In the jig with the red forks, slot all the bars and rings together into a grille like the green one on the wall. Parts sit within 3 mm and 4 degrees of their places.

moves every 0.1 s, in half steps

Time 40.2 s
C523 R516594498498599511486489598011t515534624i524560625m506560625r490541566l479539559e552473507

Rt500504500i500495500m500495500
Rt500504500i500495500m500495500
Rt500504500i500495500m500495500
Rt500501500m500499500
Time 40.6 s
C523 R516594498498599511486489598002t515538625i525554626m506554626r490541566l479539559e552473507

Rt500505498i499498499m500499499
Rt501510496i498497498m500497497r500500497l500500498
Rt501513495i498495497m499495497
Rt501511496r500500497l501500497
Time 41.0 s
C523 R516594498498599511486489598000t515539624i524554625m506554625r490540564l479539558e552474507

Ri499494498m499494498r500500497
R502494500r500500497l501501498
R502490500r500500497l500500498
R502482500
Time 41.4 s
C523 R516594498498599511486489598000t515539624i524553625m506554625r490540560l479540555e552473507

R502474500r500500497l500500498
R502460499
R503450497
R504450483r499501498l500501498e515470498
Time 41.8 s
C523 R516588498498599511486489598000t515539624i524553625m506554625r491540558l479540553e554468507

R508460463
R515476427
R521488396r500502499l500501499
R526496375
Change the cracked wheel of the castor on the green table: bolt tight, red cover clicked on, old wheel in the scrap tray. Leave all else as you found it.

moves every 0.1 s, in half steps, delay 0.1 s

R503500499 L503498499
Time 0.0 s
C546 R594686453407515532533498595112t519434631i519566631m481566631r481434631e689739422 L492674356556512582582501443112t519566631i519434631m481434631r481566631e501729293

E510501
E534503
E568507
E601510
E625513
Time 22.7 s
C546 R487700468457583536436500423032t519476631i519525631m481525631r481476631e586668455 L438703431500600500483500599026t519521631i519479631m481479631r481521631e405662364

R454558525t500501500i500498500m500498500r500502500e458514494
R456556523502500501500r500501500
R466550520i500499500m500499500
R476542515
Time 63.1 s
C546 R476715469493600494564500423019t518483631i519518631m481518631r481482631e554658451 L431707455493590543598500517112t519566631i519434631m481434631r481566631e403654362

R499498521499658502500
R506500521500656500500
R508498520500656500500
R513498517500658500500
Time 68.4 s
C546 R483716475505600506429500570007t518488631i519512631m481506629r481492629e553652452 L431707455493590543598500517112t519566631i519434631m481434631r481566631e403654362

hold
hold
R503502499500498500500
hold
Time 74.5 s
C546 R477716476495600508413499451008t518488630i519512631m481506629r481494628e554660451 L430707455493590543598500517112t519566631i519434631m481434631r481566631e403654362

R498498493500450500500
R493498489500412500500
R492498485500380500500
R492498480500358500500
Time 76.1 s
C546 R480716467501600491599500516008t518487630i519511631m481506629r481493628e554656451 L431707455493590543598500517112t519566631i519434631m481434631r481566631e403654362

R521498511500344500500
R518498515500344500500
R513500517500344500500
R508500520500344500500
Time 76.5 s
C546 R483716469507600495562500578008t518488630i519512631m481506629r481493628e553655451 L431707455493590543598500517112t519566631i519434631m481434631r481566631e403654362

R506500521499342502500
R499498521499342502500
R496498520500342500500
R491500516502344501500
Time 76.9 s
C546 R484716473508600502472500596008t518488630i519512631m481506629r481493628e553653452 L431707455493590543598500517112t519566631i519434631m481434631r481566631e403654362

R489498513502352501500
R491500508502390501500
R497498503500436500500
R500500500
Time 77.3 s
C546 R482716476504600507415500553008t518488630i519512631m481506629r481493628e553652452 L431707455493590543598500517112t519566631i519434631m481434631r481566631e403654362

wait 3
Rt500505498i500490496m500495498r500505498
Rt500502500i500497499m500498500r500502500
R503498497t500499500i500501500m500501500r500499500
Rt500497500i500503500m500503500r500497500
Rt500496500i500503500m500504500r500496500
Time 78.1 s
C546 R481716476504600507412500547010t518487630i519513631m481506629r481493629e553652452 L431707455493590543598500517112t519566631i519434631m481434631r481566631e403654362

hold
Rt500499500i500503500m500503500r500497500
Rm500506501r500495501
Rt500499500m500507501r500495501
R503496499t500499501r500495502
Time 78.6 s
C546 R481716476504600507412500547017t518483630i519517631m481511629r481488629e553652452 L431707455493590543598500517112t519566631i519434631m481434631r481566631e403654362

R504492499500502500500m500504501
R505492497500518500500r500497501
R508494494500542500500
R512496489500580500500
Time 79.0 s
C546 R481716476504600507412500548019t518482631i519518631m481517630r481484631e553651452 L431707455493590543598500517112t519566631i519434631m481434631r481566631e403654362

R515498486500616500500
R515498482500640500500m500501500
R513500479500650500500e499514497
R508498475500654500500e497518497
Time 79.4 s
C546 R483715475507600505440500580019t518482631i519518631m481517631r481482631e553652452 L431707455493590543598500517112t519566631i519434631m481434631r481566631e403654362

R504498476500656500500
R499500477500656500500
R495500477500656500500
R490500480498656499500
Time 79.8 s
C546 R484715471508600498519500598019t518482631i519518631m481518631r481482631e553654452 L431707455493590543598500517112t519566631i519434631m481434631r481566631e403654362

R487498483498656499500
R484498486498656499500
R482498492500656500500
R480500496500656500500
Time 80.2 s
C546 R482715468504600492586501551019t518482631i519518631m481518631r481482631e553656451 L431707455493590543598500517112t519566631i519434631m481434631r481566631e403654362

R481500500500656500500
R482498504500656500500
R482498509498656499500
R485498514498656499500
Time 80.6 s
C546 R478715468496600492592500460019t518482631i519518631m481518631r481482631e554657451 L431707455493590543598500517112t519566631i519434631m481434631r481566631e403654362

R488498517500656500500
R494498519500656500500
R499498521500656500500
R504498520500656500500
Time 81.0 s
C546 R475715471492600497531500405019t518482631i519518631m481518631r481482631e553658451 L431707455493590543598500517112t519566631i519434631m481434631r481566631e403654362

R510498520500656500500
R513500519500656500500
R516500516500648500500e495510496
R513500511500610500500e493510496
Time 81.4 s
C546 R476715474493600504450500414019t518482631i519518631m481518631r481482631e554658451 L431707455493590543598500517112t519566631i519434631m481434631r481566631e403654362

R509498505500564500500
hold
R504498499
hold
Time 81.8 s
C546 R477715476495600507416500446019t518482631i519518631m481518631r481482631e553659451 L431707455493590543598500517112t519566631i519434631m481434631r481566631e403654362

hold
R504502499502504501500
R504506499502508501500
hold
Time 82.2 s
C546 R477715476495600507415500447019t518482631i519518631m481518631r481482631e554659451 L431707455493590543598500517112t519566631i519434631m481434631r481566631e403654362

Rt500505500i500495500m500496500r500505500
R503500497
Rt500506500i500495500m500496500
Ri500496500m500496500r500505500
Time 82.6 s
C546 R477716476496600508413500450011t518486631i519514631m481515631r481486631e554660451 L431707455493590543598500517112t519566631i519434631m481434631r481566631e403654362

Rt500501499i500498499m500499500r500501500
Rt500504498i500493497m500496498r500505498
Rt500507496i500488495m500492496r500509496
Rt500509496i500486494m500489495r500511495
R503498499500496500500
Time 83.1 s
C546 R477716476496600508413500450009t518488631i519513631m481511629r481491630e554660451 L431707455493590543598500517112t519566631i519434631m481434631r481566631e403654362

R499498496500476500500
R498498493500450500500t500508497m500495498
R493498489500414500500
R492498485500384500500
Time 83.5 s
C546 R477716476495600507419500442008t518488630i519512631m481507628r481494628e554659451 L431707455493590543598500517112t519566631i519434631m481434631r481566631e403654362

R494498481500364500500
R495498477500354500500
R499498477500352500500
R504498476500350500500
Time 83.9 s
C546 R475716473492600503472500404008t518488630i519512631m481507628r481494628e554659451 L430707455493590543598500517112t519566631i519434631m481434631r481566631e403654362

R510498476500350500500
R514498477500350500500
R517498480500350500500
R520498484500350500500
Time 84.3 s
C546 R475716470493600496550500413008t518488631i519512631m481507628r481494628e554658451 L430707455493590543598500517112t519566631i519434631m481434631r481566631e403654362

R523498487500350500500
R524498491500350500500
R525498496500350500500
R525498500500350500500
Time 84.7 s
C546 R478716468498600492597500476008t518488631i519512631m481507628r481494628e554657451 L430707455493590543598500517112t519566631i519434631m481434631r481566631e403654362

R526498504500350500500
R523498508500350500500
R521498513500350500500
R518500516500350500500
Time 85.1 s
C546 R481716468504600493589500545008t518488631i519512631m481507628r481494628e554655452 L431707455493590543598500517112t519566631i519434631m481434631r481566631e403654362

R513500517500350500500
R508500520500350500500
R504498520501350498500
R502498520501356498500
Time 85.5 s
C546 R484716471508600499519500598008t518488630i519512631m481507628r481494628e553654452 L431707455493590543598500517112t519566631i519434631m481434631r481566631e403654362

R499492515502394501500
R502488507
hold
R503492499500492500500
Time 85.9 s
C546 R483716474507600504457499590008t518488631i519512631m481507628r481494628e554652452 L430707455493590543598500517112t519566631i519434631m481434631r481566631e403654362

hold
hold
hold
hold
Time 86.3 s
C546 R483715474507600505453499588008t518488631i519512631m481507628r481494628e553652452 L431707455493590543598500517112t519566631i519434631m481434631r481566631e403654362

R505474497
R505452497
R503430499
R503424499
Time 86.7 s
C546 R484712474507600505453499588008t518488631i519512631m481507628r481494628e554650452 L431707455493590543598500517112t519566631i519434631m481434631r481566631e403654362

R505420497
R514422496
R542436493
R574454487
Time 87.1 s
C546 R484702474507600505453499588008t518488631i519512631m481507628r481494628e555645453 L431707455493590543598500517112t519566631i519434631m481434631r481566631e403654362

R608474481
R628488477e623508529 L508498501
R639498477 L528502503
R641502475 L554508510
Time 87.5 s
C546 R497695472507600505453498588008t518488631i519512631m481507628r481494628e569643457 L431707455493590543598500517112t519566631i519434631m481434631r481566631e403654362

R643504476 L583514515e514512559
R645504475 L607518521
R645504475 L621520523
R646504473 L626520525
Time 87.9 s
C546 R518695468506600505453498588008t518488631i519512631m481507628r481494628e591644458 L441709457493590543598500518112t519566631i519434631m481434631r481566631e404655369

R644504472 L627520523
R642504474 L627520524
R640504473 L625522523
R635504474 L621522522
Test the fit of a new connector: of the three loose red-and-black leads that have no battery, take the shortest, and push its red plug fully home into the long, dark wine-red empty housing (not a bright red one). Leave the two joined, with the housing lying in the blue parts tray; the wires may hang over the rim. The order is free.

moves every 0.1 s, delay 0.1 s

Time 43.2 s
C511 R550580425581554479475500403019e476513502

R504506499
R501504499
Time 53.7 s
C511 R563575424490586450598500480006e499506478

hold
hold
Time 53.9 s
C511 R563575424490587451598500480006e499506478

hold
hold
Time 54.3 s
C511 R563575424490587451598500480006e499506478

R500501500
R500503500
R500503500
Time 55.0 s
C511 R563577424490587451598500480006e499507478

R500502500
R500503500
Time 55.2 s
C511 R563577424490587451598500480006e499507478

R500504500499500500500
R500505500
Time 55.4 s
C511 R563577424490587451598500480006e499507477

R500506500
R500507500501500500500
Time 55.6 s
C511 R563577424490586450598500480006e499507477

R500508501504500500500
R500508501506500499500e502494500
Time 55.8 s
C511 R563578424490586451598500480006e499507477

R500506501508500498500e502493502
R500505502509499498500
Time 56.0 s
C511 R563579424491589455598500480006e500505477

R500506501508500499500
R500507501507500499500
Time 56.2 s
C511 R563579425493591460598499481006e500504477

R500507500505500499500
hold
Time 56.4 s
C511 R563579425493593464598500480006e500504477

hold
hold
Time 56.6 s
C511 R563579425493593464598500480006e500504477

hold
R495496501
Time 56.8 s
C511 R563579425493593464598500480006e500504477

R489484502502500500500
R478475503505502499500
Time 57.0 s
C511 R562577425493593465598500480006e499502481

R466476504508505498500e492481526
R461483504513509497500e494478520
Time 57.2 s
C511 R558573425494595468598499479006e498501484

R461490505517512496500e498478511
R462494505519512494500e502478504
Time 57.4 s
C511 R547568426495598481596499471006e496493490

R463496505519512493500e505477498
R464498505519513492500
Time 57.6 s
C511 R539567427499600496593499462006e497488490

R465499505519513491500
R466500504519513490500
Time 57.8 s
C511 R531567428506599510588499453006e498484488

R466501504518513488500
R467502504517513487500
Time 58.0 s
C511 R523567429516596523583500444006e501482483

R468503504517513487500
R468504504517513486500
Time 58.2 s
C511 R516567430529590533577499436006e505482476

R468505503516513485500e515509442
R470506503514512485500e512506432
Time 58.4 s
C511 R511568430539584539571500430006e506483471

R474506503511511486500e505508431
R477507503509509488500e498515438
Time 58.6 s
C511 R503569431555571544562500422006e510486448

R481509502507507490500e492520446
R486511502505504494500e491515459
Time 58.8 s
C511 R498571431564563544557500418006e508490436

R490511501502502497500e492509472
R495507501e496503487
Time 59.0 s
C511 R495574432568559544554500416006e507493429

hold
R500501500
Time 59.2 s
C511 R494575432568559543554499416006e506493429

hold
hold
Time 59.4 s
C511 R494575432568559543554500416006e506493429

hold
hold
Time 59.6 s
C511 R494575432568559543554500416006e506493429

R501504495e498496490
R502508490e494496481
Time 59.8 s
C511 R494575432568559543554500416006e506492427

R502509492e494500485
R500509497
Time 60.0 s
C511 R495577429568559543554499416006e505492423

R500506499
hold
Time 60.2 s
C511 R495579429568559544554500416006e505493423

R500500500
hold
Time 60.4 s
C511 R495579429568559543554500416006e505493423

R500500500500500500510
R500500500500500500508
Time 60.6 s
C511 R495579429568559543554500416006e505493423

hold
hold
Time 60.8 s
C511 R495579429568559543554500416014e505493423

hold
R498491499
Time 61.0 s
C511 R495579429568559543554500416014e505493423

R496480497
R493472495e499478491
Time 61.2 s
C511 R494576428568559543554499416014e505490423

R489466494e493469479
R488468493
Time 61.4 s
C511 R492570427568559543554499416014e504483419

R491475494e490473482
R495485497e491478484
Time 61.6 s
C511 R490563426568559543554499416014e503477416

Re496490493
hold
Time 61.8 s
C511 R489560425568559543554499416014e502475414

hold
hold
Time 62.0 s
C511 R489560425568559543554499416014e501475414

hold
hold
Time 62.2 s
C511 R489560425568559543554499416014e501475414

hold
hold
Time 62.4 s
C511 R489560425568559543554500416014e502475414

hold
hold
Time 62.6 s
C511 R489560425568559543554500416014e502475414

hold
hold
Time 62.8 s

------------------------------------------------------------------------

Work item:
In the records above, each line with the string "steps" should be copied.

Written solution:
moves every 0.1 s, in half steps
moves every 0.1 s, in half steps, delay 0.1 s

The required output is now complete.